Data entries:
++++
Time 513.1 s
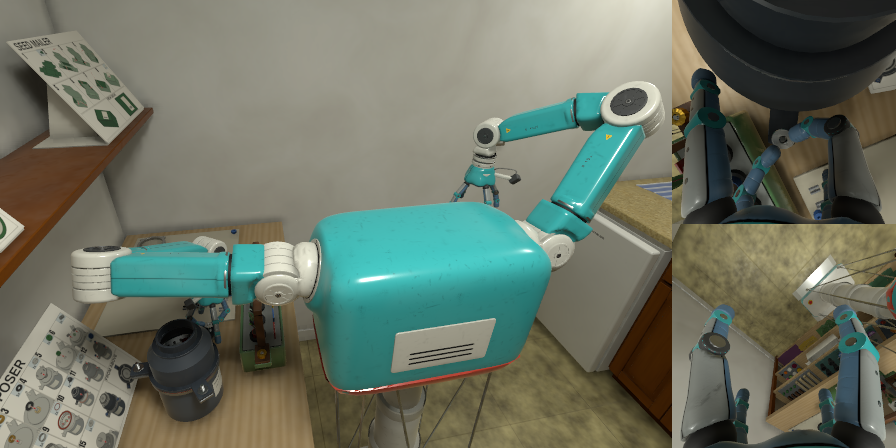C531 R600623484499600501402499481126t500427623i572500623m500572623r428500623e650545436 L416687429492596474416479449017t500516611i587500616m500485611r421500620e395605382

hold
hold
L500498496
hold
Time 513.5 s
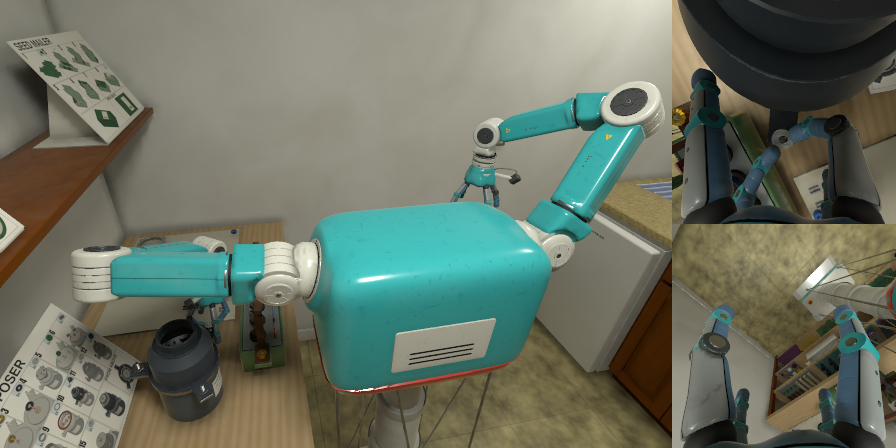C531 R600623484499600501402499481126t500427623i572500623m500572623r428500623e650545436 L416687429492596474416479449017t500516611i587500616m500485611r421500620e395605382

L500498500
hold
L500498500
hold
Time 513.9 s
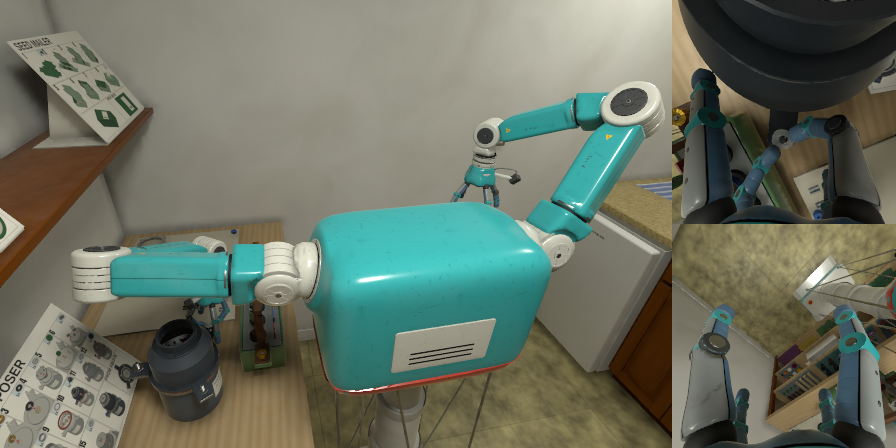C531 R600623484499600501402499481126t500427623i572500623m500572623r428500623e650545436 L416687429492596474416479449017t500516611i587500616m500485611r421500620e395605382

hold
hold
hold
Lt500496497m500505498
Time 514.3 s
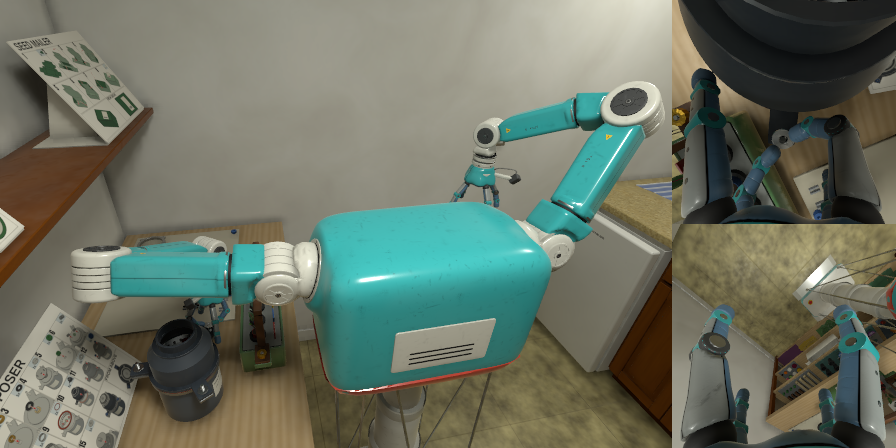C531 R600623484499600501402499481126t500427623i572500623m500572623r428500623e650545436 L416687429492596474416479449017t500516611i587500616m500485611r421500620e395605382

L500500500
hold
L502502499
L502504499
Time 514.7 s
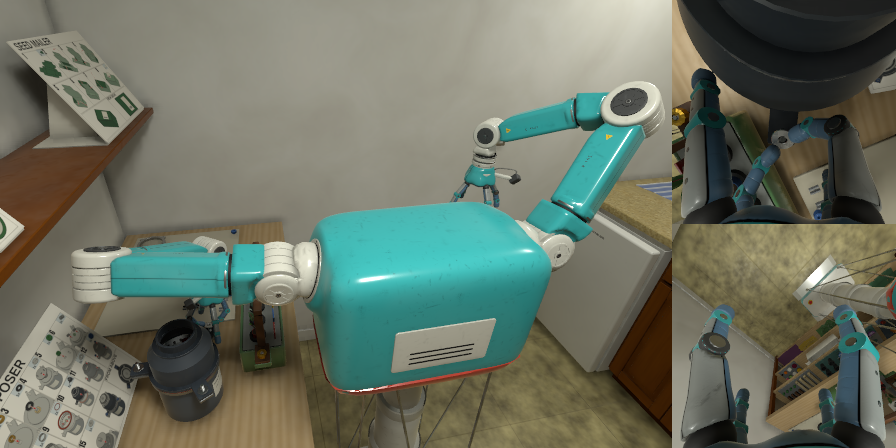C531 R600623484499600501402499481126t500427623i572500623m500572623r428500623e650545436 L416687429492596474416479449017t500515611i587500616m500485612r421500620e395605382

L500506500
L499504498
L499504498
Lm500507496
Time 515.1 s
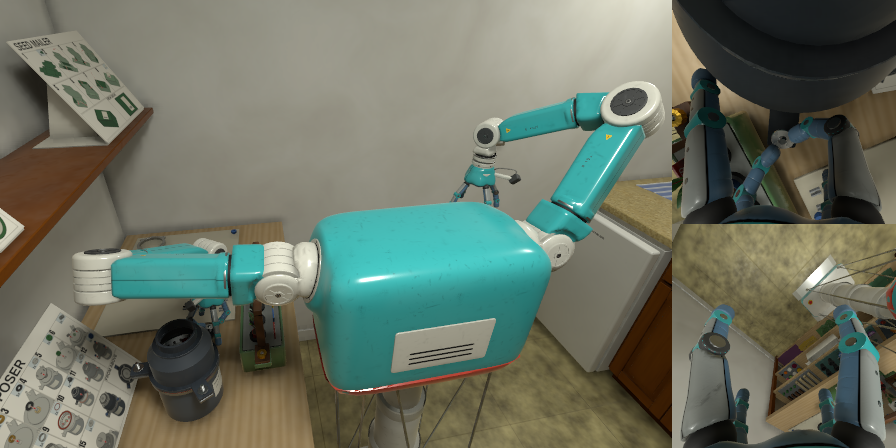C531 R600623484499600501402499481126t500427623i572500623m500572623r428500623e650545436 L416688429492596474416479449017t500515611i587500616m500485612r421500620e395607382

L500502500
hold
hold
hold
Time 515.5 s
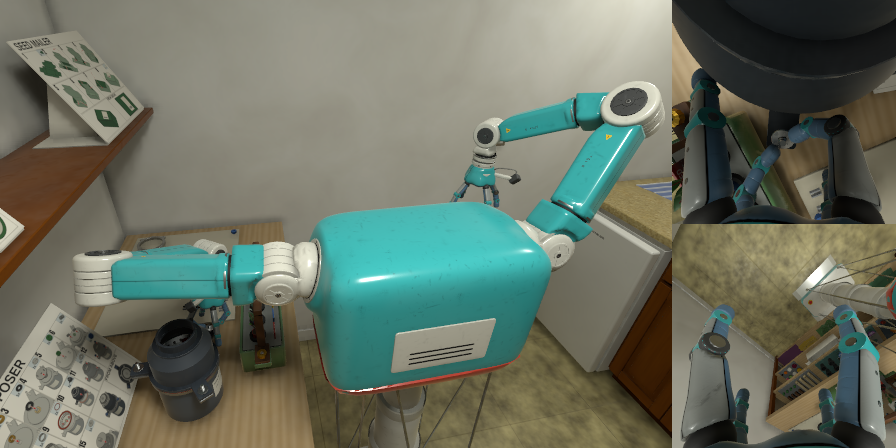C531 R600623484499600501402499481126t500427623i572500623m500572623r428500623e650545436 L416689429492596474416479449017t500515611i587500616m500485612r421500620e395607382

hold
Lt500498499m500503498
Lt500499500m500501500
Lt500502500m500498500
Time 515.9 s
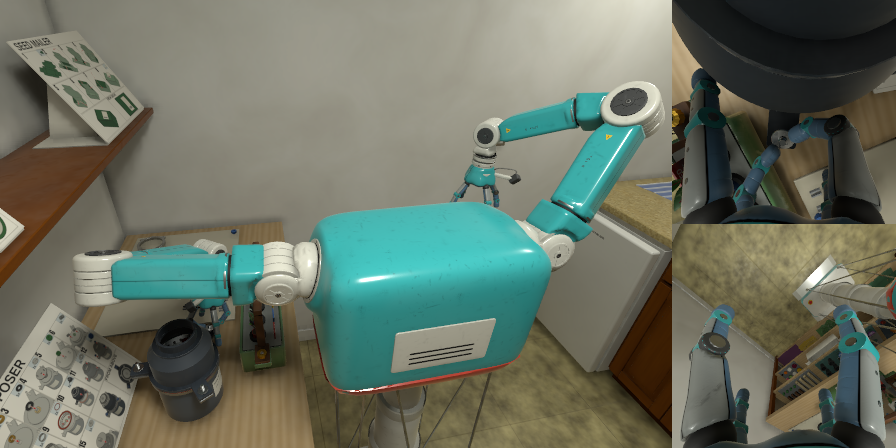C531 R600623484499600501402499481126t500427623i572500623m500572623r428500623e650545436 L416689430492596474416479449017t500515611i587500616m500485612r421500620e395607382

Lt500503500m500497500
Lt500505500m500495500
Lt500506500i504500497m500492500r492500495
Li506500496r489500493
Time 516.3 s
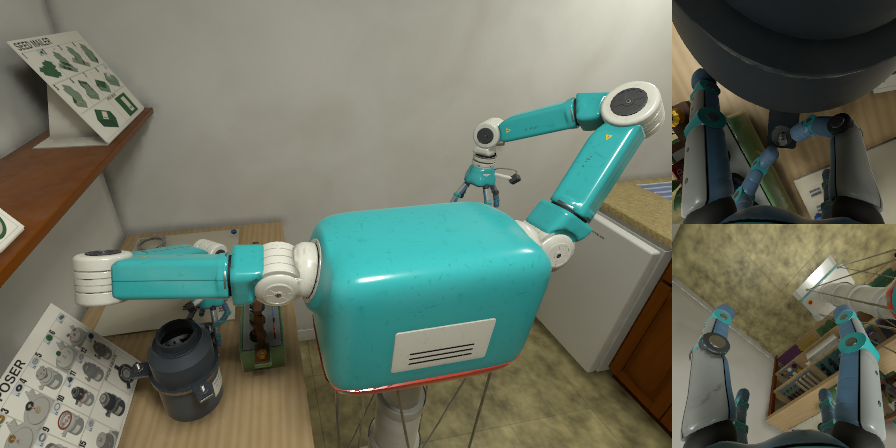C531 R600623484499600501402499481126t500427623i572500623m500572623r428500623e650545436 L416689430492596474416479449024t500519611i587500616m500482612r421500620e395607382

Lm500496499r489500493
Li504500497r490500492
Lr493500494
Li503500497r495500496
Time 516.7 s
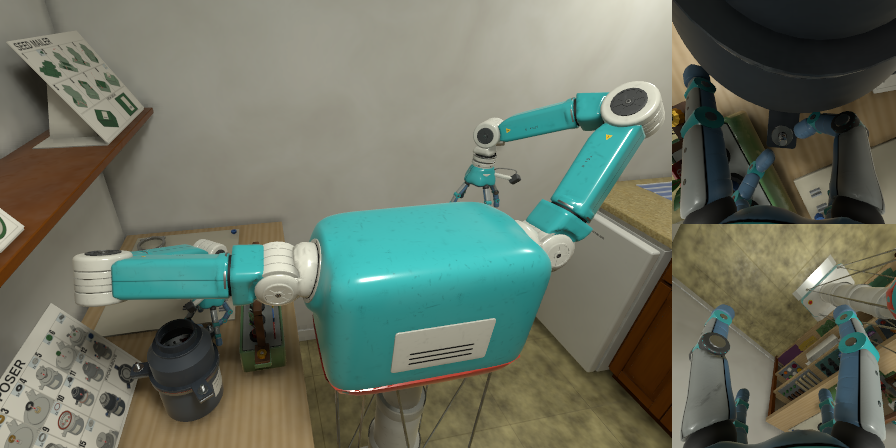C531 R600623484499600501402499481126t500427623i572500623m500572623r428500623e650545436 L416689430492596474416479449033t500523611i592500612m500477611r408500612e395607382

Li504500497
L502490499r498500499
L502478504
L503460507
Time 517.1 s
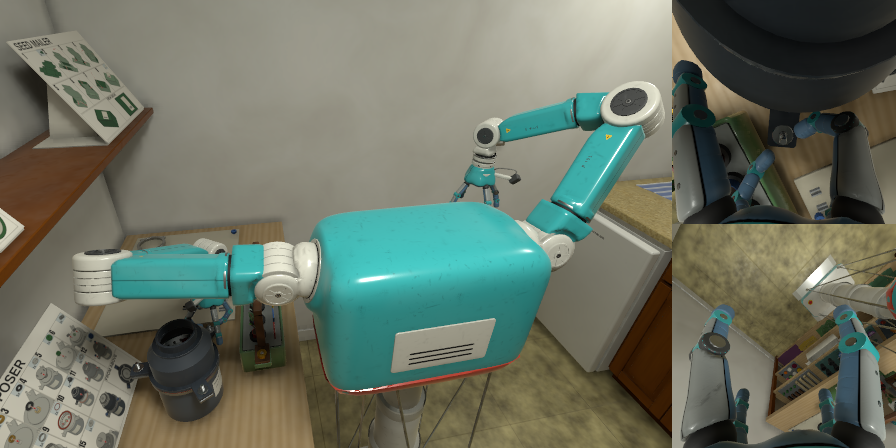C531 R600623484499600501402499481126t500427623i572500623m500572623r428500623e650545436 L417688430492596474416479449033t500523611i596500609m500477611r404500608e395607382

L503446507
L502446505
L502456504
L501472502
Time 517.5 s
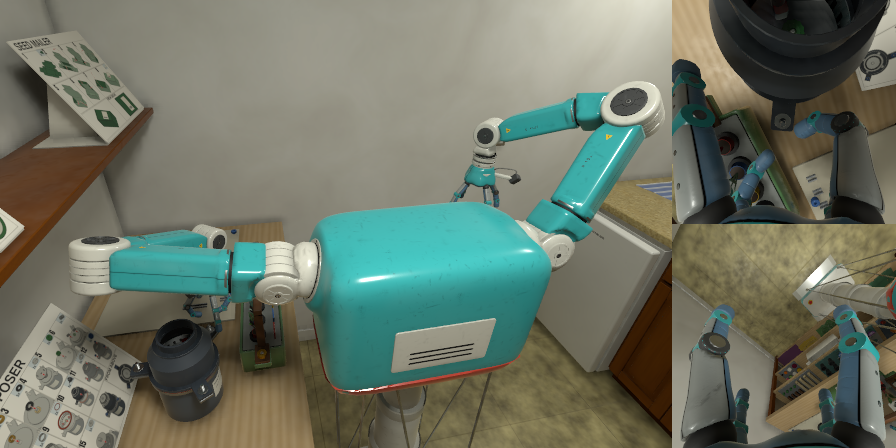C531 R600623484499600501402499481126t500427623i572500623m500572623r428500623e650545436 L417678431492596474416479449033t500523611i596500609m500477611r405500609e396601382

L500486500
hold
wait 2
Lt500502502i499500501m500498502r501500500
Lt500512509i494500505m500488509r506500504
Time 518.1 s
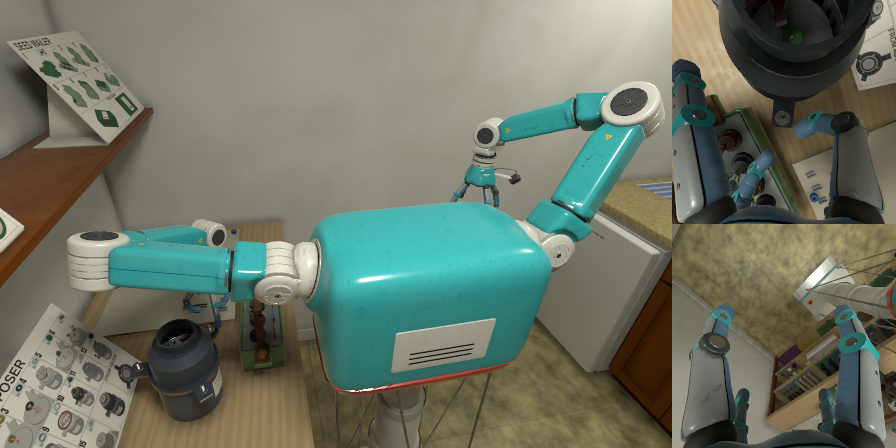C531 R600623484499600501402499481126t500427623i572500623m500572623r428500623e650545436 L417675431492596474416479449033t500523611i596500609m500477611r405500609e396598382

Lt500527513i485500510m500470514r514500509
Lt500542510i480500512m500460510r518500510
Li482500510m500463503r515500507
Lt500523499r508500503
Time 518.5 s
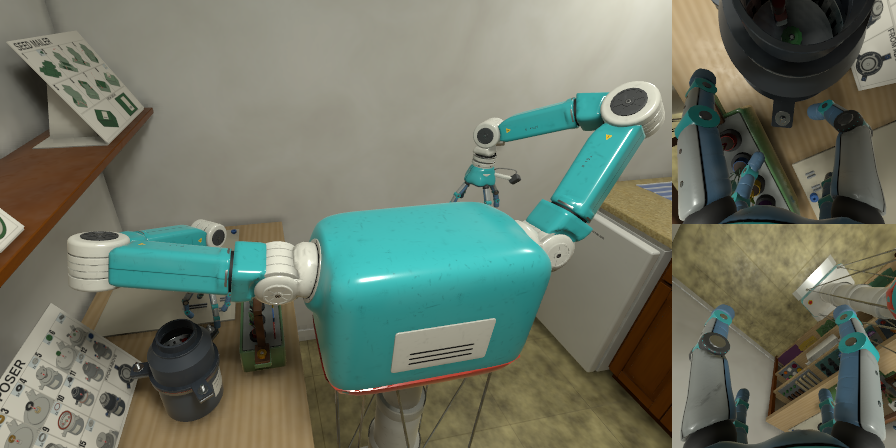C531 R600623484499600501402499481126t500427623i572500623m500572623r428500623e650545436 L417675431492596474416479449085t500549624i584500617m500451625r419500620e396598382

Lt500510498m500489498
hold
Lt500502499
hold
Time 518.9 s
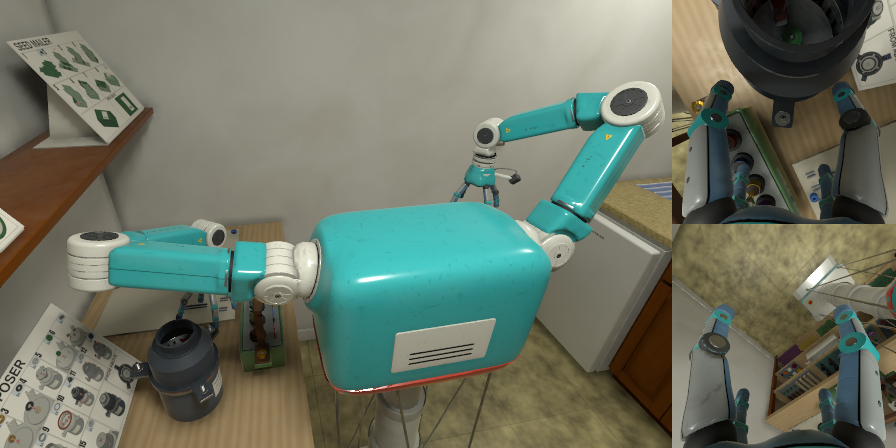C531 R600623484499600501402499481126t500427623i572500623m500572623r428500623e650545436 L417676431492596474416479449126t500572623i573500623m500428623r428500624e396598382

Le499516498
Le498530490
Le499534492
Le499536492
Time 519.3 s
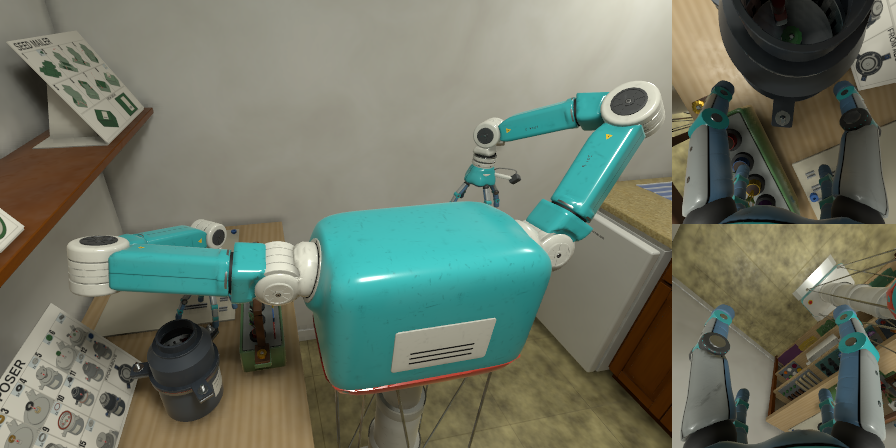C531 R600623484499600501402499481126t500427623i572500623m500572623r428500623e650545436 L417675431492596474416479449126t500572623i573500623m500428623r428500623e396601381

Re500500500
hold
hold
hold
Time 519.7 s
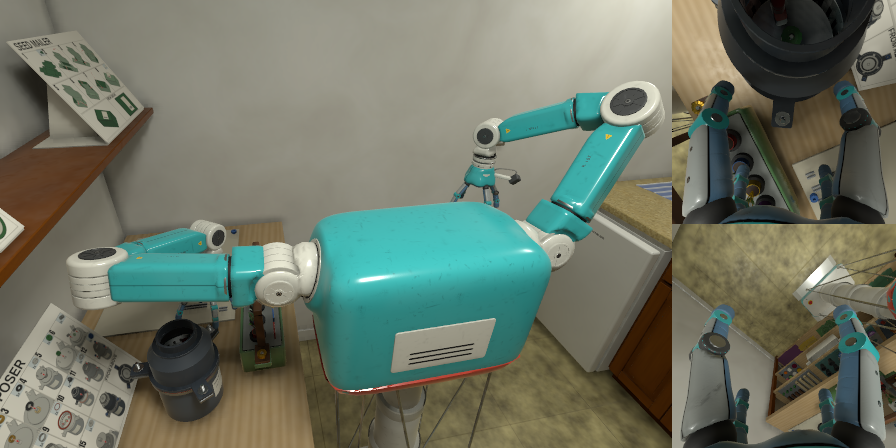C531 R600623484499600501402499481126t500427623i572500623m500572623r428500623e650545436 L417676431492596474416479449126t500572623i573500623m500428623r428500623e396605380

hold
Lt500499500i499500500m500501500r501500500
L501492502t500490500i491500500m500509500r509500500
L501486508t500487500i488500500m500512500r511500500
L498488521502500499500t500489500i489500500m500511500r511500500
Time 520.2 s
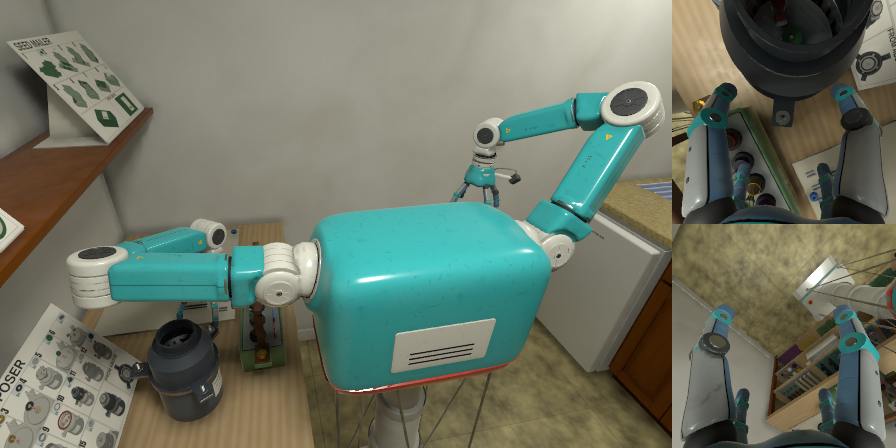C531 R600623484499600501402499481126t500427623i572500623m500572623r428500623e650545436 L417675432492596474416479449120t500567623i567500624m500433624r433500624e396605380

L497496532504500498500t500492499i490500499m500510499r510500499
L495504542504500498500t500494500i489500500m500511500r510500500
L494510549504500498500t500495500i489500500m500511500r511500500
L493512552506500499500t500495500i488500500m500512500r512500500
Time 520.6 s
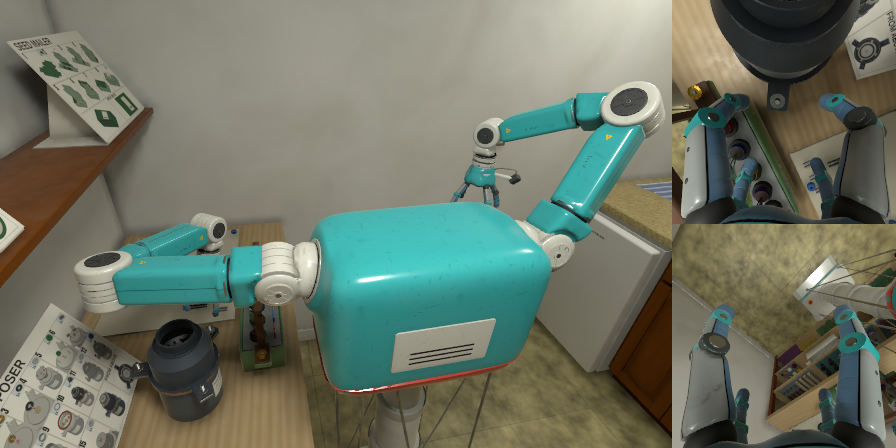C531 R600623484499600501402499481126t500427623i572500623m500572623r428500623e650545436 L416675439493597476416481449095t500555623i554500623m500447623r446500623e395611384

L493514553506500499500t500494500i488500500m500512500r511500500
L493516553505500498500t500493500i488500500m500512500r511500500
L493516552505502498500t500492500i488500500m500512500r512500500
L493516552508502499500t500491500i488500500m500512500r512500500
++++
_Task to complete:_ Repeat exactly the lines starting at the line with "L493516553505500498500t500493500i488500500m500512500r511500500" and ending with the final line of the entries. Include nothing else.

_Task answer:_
L493516553505500498500t500493500i488500500m500512500r511500500
L493516552505502498500t500492500i488500500m500512500r512500500
L493516552508502499500t500491500i488500500m500512500r512500500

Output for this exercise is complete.